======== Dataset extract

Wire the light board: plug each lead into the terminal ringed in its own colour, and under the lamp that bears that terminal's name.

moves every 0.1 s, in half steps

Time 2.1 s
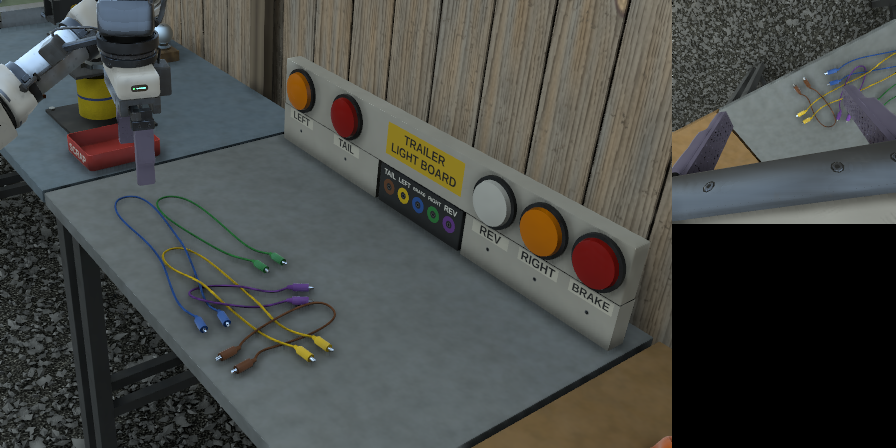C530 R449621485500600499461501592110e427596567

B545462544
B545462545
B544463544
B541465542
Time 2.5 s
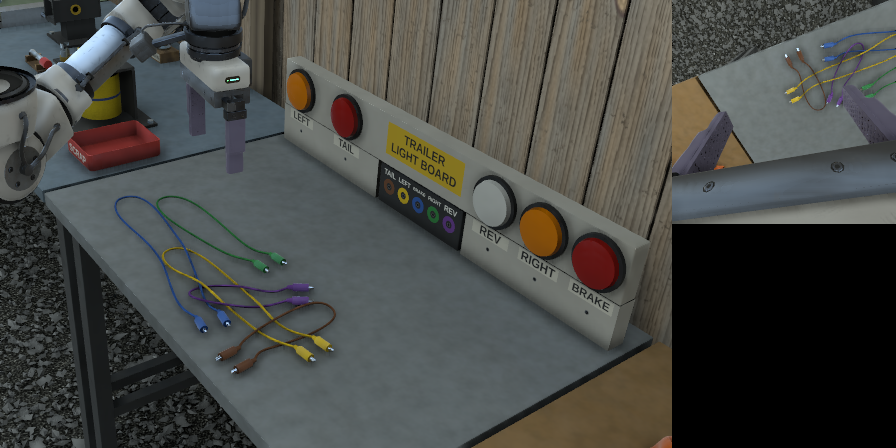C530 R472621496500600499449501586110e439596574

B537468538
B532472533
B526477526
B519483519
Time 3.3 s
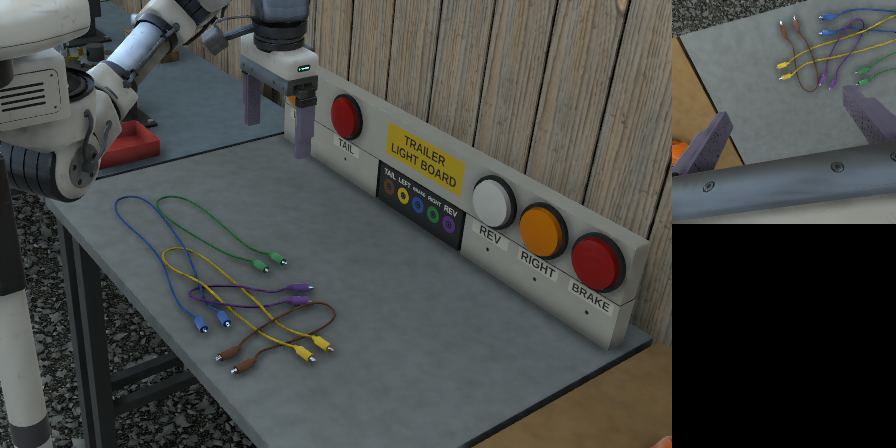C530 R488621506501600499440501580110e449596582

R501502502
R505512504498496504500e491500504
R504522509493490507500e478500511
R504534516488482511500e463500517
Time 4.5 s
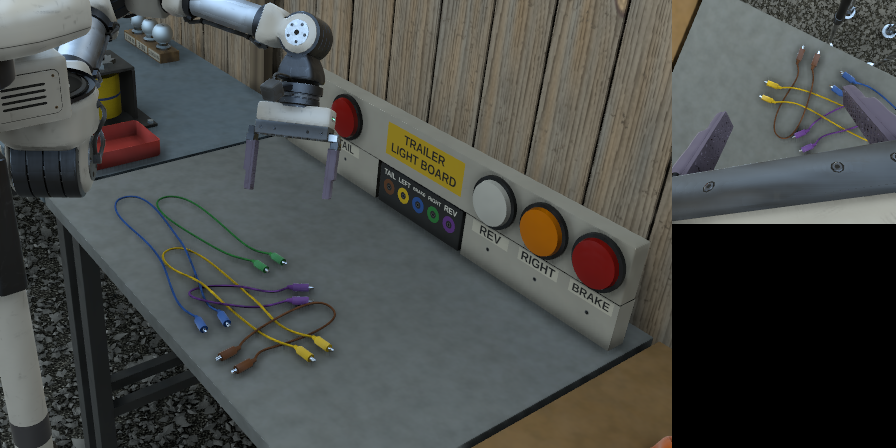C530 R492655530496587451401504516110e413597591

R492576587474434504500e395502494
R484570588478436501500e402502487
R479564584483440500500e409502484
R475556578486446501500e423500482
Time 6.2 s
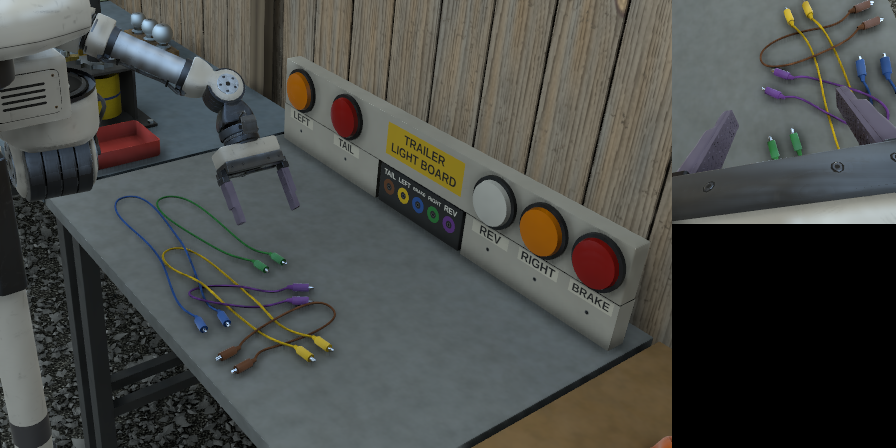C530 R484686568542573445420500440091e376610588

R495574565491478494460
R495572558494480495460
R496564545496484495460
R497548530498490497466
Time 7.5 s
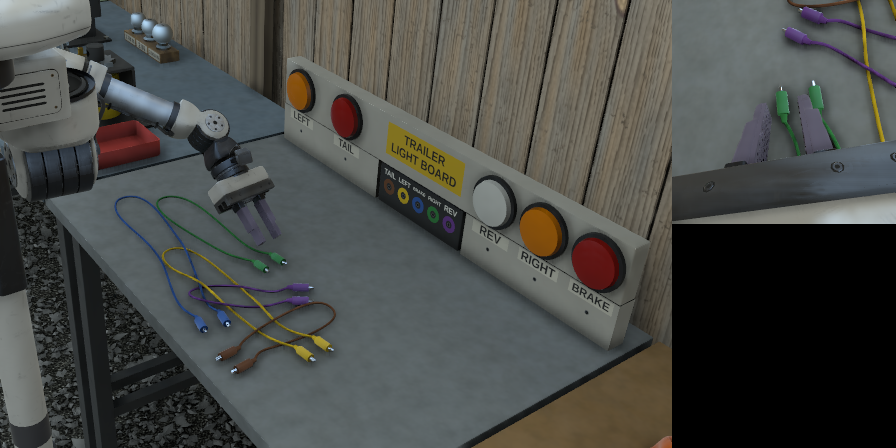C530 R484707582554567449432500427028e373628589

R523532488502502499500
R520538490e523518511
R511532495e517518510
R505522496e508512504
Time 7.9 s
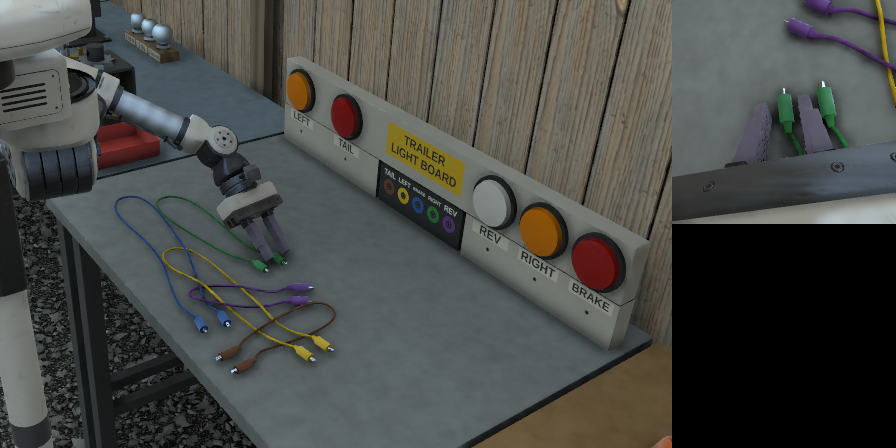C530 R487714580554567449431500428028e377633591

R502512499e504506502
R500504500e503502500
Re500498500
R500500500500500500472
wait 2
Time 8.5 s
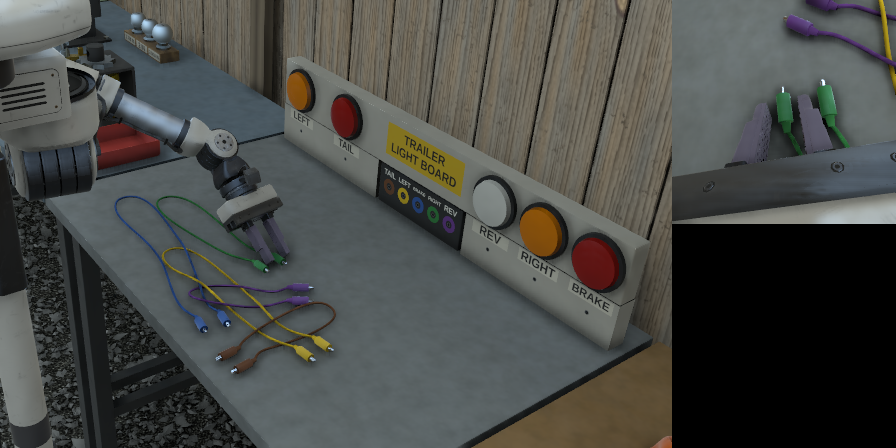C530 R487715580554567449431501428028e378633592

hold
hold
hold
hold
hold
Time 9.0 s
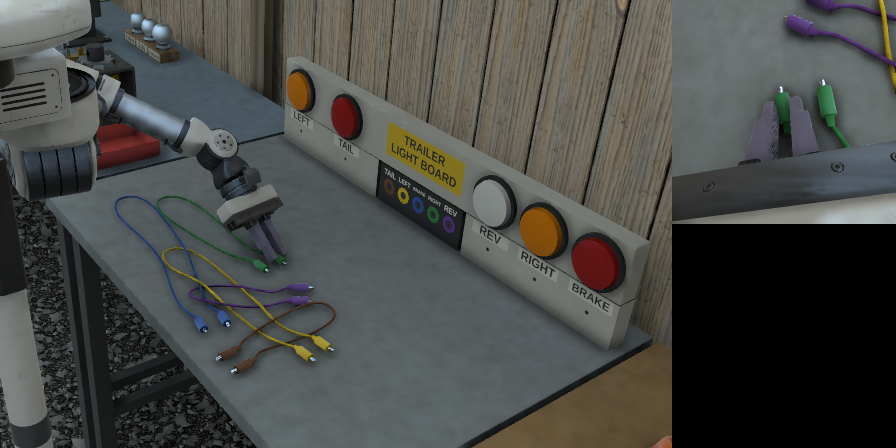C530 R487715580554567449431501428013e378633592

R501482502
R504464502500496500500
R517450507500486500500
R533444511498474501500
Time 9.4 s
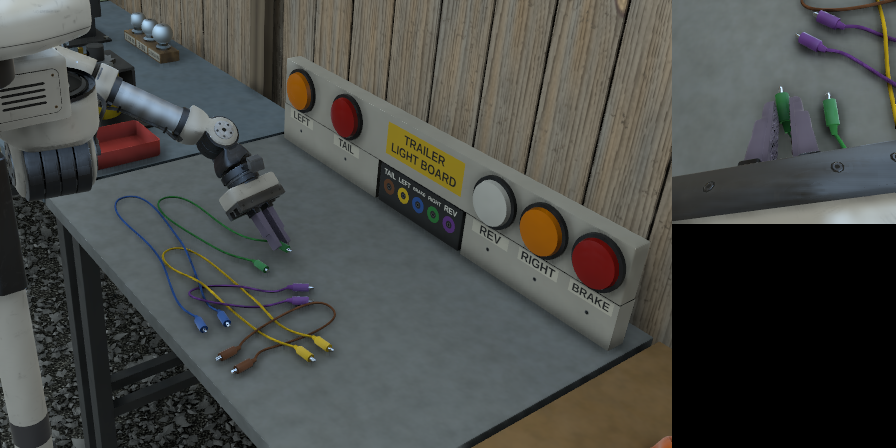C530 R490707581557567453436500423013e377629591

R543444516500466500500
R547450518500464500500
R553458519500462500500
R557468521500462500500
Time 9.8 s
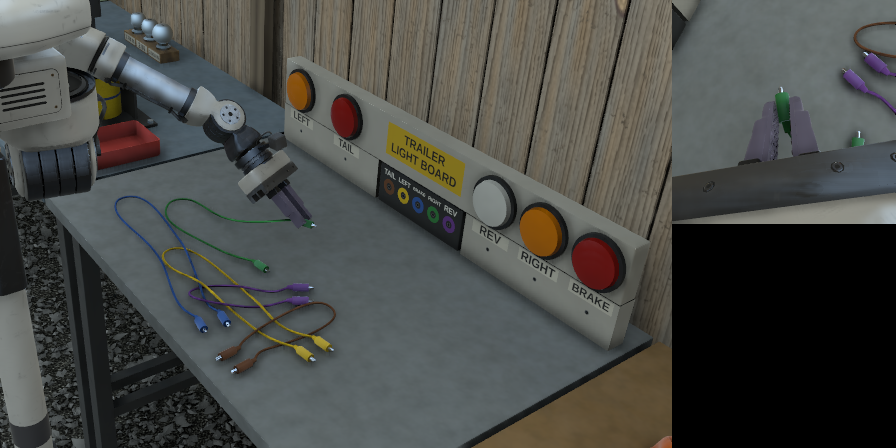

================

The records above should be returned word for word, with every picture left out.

Wire the light board: plug each lead into the terminal ringed in its own colour, and under the lamp that bears that terminal's name.

moves every 0.1 s, in half steps

Time 2.1 s
C530 R449621485500600499461501592110e427596567

B545462544
B545462545
B544463544
B541465542
Time 2.5 s
C530 R472621496500600499449501586110e439596574

B537468538
B532472533
B526477526
B519483519
Time 3.3 s
C530 R488621506501600499440501580110e449596582

R501502502
R505512504498496504500e491500504
R504522509493490507500e478500511
R504534516488482511500e463500517
Time 4.5 s
C530 R492655530496587451401504516110e413597591

R492576587474434504500e395502494
R484570588478436501500e402502487
R479564584483440500500e409502484
R475556578486446501500e423500482
Time 6.2 s
C530 R484686568542573445420500440091e376610588

R495574565491478494460
R495572558494480495460
R496564545496484495460
R497548530498490497466
Time 7.5 s
C530 R484707582554567449432500427028e373628589

R523532488502502499500
R520538490e523518511
R511532495e517518510
R505522496e508512504
Time 7.9 s
C530 R487714580554567449431500428028e377633591

R502512499e504506502
R500504500e503502500
Re500498500
R500500500500500500472
wait 2
Time 8.5 s
C530 R487715580554567449431501428028e378633592

hold
hold
hold
hold
hold
Time 9.0 s
C530 R487715580554567449431501428013e378633592

R501482502
R504464502500496500500
R517450507500486500500
R533444511498474501500
Time 9.4 s
C530 R490707581557567453436500423013e377629591

R543444516500466500500
R547450518500464500500
R553458519500462500500
R557468521500462500500
Time 9.8 s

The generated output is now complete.